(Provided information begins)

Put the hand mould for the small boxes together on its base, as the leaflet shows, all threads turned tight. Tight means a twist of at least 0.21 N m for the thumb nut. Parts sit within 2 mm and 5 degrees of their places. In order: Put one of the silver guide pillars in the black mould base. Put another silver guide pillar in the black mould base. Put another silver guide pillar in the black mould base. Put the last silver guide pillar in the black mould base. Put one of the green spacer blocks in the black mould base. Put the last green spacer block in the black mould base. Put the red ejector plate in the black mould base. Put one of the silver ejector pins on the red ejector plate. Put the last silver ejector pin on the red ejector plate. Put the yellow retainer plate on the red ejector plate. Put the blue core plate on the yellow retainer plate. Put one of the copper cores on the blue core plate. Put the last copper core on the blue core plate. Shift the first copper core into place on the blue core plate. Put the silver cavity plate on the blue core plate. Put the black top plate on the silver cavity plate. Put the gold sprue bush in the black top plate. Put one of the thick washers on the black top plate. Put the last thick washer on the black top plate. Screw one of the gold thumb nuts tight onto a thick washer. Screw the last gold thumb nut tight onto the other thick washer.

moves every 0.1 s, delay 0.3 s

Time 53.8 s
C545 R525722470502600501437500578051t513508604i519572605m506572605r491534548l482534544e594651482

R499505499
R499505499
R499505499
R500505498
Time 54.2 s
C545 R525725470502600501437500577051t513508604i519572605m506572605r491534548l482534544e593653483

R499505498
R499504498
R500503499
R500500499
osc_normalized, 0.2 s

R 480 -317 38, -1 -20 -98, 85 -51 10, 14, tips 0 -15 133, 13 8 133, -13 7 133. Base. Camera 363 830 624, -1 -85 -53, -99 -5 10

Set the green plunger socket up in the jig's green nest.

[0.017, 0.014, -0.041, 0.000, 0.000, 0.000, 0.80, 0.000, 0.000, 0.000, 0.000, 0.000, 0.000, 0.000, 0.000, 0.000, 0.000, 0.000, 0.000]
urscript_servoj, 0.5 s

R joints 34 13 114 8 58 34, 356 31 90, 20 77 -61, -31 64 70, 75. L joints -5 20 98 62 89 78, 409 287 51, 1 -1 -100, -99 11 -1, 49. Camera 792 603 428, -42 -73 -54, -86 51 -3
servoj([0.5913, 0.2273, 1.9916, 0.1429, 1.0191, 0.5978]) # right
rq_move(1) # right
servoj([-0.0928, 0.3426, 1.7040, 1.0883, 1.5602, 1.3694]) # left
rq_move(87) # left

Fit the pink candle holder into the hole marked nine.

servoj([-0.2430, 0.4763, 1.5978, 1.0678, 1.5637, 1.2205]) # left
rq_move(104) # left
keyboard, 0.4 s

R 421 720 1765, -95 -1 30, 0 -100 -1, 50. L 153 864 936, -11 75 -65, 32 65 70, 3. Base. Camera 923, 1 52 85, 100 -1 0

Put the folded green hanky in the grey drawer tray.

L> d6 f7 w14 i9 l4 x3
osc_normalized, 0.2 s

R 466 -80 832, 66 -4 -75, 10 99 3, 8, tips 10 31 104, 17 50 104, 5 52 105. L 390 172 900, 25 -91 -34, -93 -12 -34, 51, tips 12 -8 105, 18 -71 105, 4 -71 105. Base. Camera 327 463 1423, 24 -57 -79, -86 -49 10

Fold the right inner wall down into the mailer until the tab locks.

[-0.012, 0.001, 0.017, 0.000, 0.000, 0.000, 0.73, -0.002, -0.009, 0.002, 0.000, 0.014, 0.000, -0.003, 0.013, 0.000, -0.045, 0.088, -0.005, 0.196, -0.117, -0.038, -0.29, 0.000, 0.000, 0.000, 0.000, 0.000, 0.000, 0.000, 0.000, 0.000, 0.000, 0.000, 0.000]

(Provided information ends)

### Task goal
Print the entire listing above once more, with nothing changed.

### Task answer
Put the hand mould for the small boxes together on its base, as the leaflet shows, all threads turned tight. Tight means a twist of at least 0.21 N m for the thumb nut. Parts sit within 2 mm and 5 degrees of their places. In order: Put one of the silver guide pillars in the black mould base. Put another silver guide pillar in the black mould base. Put another silver guide pillar in the black mould base. Put the last silver guide pillar in the black mould base. Put one of the green spacer blocks in the black mould base. Put the last green spacer block in the black mould base. Put the red ejector plate in the black mould base. Put one of the silver ejector pins on the red ejector plate. Put the last silver ejector pin on the red ejector plate. Put the yellow retainer plate on the red ejector plate. Put the blue core plate on the yellow retainer plate. Put one of the copper cores on the blue core plate. Put the last copper core on the blue core plate. Shift the first copper core into place on the blue core plate. Put the silver cavity plate on the blue core plate. Put the black top plate on the silver cavity plate. Put the gold sprue bush in the black top plate. Put one of the thick washers on the black top plate. Put the last thick washer on the black top plate. Screw one of the gold thumb nuts tight onto a thick washer. Screw the last gold thumb nut tight onto the other thick washer.

moves every 0.1 s, delay 0.3 s

Time 53.8 s
C545 R525722470502600501437500578051t513508604i519572605m506572605r491534548l482534544e594651482

R499505499
R499505499
R499505499
R500505498
Time 54.2 s
C545 R525725470502600501437500577051t513508604i519572605m506572605r491534548l482534544e593653483

R499505498
R499504498
R500503499
R500500499
osc_normalized, 0.2 s

R 480 -317 38, -1 -20 -98, 85 -51 10, 14, tips 0 -15 133, 13 8 133, -13 7 133. Base. Camera 363 830 624, -1 -85 -53, -99 -5 10

Set the green plunger socket up in the jig's green nest.

[0.017, 0.014, -0.041, 0.000, 0.000, 0.000, 0.80, 0.000, 0.000, 0.000, 0.000, 0.000, 0.000, 0.000, 0.000, 0.000, 0.000, 0.000, 0.000]
urscript_servoj, 0.5 s

R joints 34 13 114 8 58 34, 356 31 90, 20 77 -61, -31 64 70, 75. L joints -5 20 98 62 89 78, 409 287 51, 1 -1 -100, -99 11 -1, 49. Camera 792 603 428, -42 -73 -54, -86 51 -3
servoj([0.5913, 0.2273, 1.9916, 0.1429, 1.0191, 0.5978]) # right
rq_move(1) # right
servoj([-0.0928, 0.3426, 1.7040, 1.0883, 1.5602, 1.3694]) # left
rq_move(87) # left

Fit the pink candle holder into the hole marked nine.

servoj([-0.2430, 0.4763, 1.5978, 1.0678, 1.5637, 1.2205]) # left
rq_move(104) # left
keyboard, 0.4 s

R 421 720 1765, -95 -1 30, 0 -100 -1, 50. L 153 864 936, -11 75 -65, 32 65 70, 3. Base. Camera 923, 1 52 85, 100 -1 0

Put the folded green hanky in the grey drawer tray.

L> d6 f7 w14 i9 l4 x3
osc_normalized, 0.2 s

R 466 -80 832, 66 -4 -75, 10 99 3, 8, tips 10 31 104, 17 50 104, 5 52 105. L 390 172 900, 25 -91 -34, -93 -12 -34, 51, tips 12 -8 105, 18 -71 105, 4 -71 105. Base. Camera 327 463 1423, 24 -57 -79, -86 -49 10

Fold the right inner wall down into the mailer until the tab locks.

[-0.012, 0.001, 0.017, 0.000, 0.000, 0.000, 0.73, -0.002, -0.009, 0.002, 0.000, 0.014, 0.000, -0.003, 0.013, 0.000, -0.045, 0.088, -0.005, 0.196, -0.117, -0.038, -0.29, 0.000, 0.000, 0.000, 0.000, 0.000, 0.000, 0.000, 0.000, 0.000, 0.000, 0.000, 0.000]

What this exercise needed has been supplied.